За этими словами не стояло ни восторга, ни восхищения, а лишь удивление и робость. И она была не меньше той, которую испытал при встрече с жандармским ротмистром. С малых лет привыкший к простоте и ясности всего, что окружало, Лохов терялся, когда сталкивался с чем-то иным. Впрочем, к этому иному относился по-разному, могло и понравиться, но чаще оставался равнодушным, говоря:
— И че токо не придумают люди? И главное дело, нашто?..
Но в любом случае полюбить это иное не умел и сердился на тех, в ком чувствовал восторг и радость, и недоумевал, с тоскою вспоминая отчую деревню с милыми сердцу задворьями, на которых росла высокая кустистая крапива.
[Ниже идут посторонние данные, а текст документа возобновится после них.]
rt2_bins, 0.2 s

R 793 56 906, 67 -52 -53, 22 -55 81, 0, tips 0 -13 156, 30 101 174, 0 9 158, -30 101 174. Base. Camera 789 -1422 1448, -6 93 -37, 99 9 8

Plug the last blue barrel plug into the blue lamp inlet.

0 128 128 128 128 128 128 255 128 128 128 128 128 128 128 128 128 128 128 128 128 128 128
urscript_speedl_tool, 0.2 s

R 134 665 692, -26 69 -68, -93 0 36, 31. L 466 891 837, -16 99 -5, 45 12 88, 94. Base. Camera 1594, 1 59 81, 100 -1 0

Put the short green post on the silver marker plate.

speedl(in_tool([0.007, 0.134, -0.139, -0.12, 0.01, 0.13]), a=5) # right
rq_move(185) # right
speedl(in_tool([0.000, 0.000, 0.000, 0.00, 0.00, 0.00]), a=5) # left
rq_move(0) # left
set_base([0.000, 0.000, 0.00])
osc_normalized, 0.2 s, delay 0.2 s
Но то, что увидел на берегу древнего сибирского моря, было много удивительнее всего, что знал, непонятнее:
— Дивы-то! Дивы!..
Он повторял эти слова до тех пор, пока не отошли от Байкала и не углубились в тайгу, держась узкой каменистой тропки. Густые кроны деревьев смыкались над головою, и тропка едва проглядывала, ухали, перекликаясь, таежные птицы и натренькивал свиристел. Все это помнилось с малых лет и успокаивало. А когда оказались на полянке, прилепившейся краешком, густо заросшим зеленотелым ивняком, к быстрой горной речке, и вовсе хорошо сделалось.
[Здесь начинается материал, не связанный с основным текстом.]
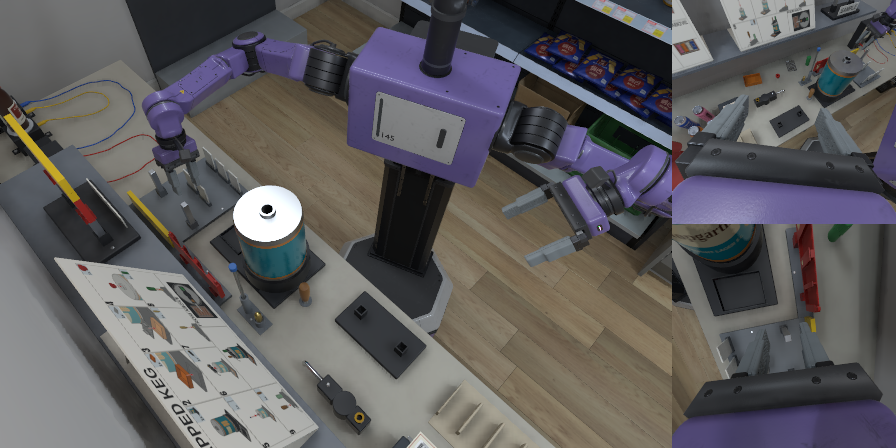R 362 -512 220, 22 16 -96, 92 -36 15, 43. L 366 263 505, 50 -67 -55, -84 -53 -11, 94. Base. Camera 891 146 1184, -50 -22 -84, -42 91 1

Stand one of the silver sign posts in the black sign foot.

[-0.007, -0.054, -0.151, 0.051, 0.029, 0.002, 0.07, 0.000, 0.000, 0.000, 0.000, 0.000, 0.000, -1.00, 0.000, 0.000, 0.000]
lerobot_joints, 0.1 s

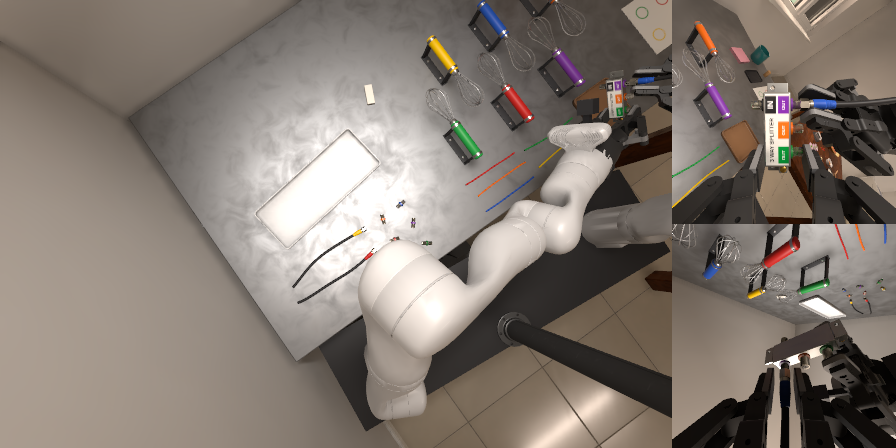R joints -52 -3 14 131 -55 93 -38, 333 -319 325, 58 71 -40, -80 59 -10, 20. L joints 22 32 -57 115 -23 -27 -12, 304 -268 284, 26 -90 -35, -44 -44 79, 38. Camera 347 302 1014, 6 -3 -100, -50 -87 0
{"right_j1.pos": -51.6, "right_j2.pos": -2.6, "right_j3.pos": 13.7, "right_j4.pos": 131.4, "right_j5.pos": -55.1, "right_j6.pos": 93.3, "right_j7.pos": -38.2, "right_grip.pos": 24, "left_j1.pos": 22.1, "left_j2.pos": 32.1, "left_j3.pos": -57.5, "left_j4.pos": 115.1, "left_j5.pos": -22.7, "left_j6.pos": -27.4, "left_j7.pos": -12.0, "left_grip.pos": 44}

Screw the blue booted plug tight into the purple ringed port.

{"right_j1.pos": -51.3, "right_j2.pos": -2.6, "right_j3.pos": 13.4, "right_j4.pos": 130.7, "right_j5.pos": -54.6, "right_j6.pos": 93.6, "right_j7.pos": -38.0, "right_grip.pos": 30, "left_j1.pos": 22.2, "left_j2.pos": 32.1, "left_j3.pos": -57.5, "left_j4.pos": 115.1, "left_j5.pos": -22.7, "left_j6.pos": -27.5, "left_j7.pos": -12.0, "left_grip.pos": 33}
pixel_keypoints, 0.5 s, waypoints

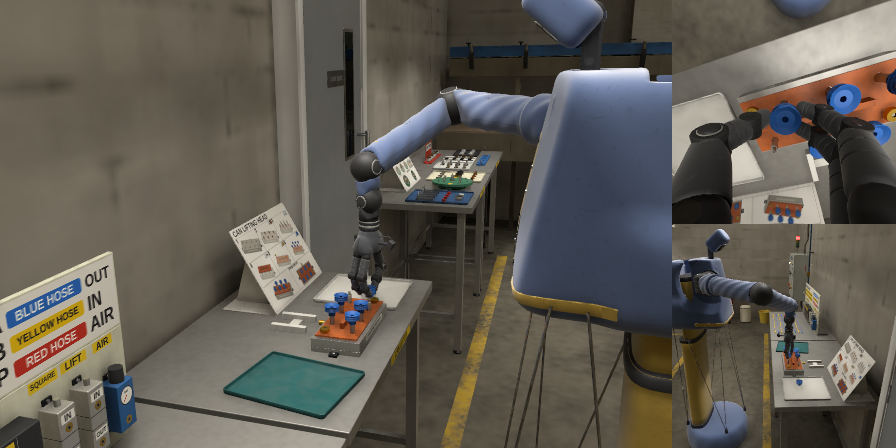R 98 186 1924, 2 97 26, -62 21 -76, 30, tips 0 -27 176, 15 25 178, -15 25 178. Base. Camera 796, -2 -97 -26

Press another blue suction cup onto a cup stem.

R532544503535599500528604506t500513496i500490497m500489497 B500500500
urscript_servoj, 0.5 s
— А в тот год мы с батяней взяли на монастырских полях с чети по чердаку ржи, и маманя была довольна, сказала: даст бог, служители не обидят — и проживем зимушку…
Христя посмотрел на него с усмешкою, но промолчал. Зато тот, третий, прозваньем Сафьян Крашенинников, в красной рубахе навыпуск и в серых, стершихся на коленях шароварах да в броднях, на. правый глаз кривой, левый-то все подмигивает, подмигивает, а правый не шевельнется даже, заговорил торопливо, однако ж с тем внутренним достоинством в хрипловатом голосе, которое и после маеты, принятой им, не истаяло и которого сам Лохов был лишен совершенно, о девяносто седьмом годе, то есть о том самом, какой имел в виду и Филимон. Тогда в Забайкалье случилось наводнение, Селенга вышла из берегов и уничтожила урожай хлебов.